Resource-Efficient & Effective Code Summarization

  Saima Afrin, Joseph Call, Khai Nguyen, Oscar Chaparro, and Antonio Mastropaolo

  Proceedings of the 2nd ACM International Conference on AI Foundation Models and Software Engineering (FORGE'25)

Abstract: Code Language Models (CLMs) have demonstrated high effectiveness in automating software engineering tasks, such as bug fixing, code generation, and code documentation. This progress has been driven by the scaling of large models, ranging from millions to trillions of parameters (e.g., GPT-4). However, as models grow in scale, sustainability concerns emerge, as they are extremely resource intensive, highlighting the need for efficient, environmentally conscious solutions. GreenAI techniques, such as QLoRA, offer a promising path for dealing with large models’ sustainability as they enable resource-efficient model fine-tuning. Previous research has shown the effectiveness of QLoRA in code-related tasks, particularly those involving natural language inputs and code as the target output (NL-to-Code), such as code generation. However, no studies have explored its application to tasks that are fundamentally similar to NL-to-Code but operate in the opposite direction, such as code summarization. This leaves a gap in understanding how well QLoRA can generalize to Code-to-NL tasks, which are equally important for supporting developers in understanding and maintaining code. To address this gap, we investigate the extent to which QLoRA’s capabilities in NL-to-Code tasks can be leveraged and transferred to code summarization–that we use as representative of Code-to-NL tasks. Our study evaluates two state-of-the-art CLMs (CodeLlama and DeepSeek-Coder) across two programming languages: Python and Java. Each model was tasked with generating a meaningful code description for the underlying code component.
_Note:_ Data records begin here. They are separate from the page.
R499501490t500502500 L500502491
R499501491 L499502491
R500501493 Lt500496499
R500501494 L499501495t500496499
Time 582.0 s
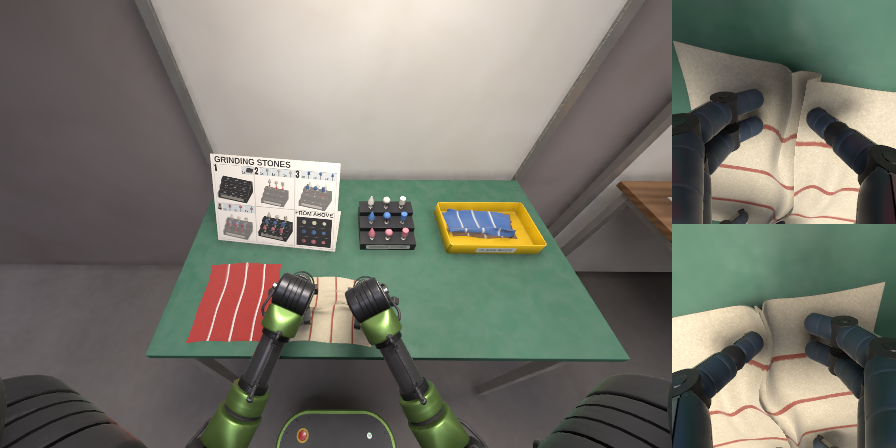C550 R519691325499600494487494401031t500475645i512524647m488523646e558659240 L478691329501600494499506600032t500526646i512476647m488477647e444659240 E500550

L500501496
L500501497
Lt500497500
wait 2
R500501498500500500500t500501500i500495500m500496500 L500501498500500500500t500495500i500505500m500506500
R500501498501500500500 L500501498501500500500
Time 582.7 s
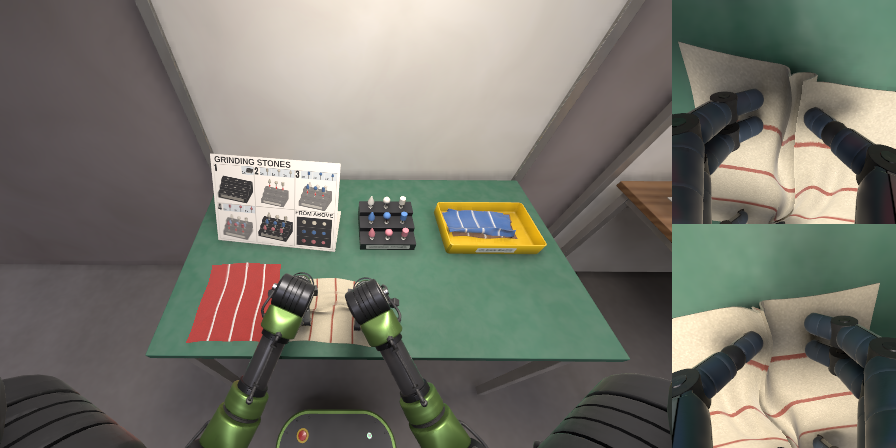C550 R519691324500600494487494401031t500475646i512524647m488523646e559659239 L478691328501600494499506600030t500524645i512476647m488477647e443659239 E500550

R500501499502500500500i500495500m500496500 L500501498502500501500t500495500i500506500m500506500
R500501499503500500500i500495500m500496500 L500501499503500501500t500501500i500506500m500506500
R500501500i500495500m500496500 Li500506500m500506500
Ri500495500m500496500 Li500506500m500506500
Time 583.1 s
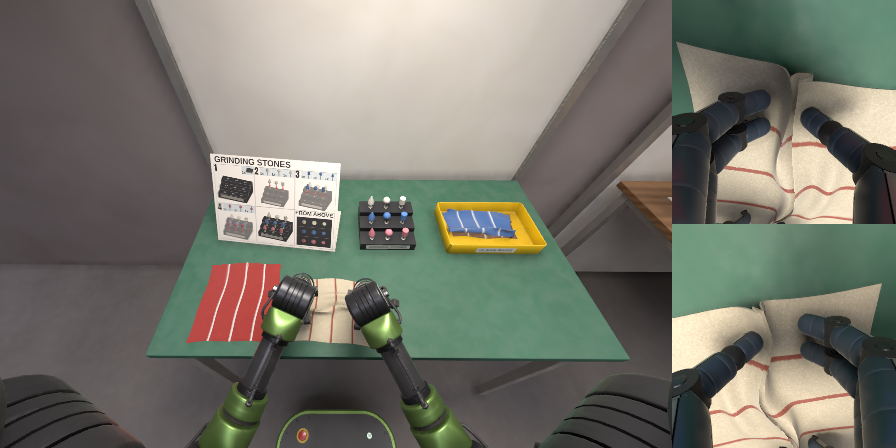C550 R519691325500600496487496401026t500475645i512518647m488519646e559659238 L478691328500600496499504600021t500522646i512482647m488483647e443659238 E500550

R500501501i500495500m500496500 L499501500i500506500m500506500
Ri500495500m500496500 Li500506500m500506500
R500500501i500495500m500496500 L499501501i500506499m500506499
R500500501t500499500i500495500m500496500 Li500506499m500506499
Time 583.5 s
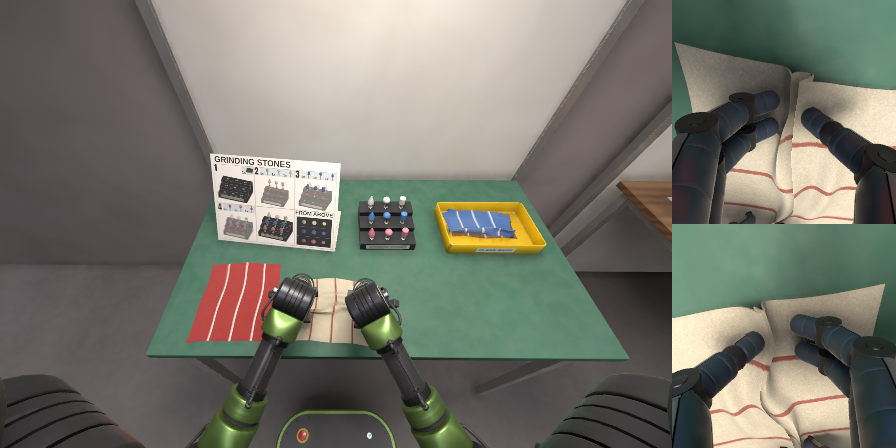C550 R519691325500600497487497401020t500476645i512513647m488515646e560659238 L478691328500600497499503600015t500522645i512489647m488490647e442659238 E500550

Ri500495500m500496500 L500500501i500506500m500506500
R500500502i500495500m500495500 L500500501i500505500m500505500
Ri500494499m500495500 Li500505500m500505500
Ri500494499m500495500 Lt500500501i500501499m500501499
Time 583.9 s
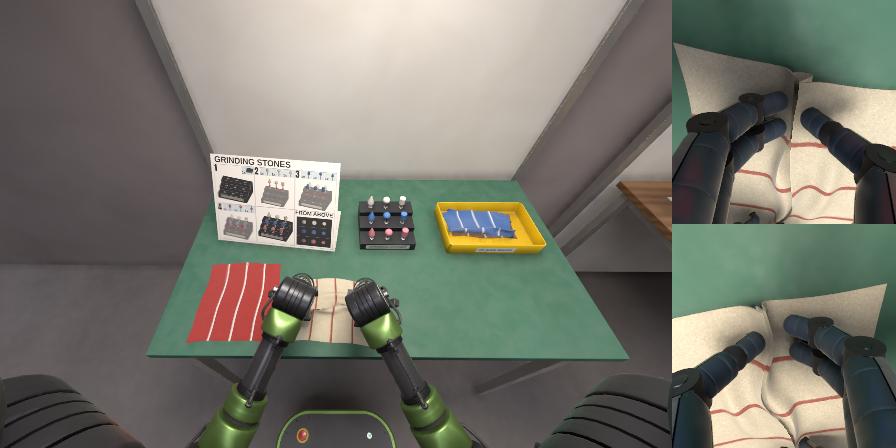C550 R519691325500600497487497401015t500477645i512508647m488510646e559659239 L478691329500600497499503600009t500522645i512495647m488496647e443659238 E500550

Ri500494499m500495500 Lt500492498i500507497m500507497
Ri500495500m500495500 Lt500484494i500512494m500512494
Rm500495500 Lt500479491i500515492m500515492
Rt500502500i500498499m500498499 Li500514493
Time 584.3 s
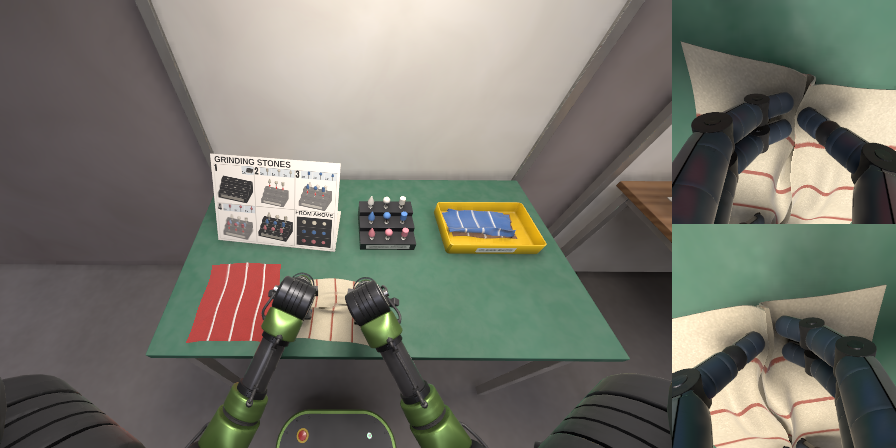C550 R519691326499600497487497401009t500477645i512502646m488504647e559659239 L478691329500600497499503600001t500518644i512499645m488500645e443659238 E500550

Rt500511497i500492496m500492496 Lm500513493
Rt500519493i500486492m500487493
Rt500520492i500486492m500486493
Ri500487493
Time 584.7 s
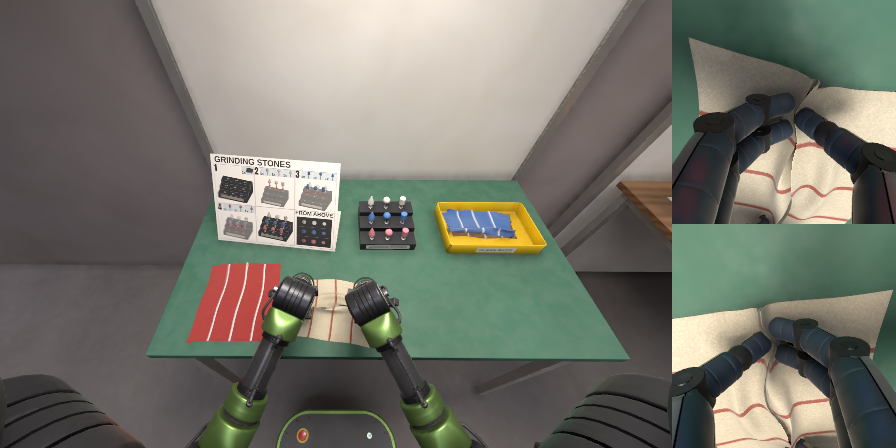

The findings of our research confirm previous patterns that emerged when applying QLoRA to source code generation. Notably, we observe that QLoRA not only allows efficient fine-tuning of CLMs for code summarization but also achieves the best results with minimal parameter adjustment compared to full model fine-tuning, which requires expensive recalibration of all model parameters in the traditional fine-tuning process.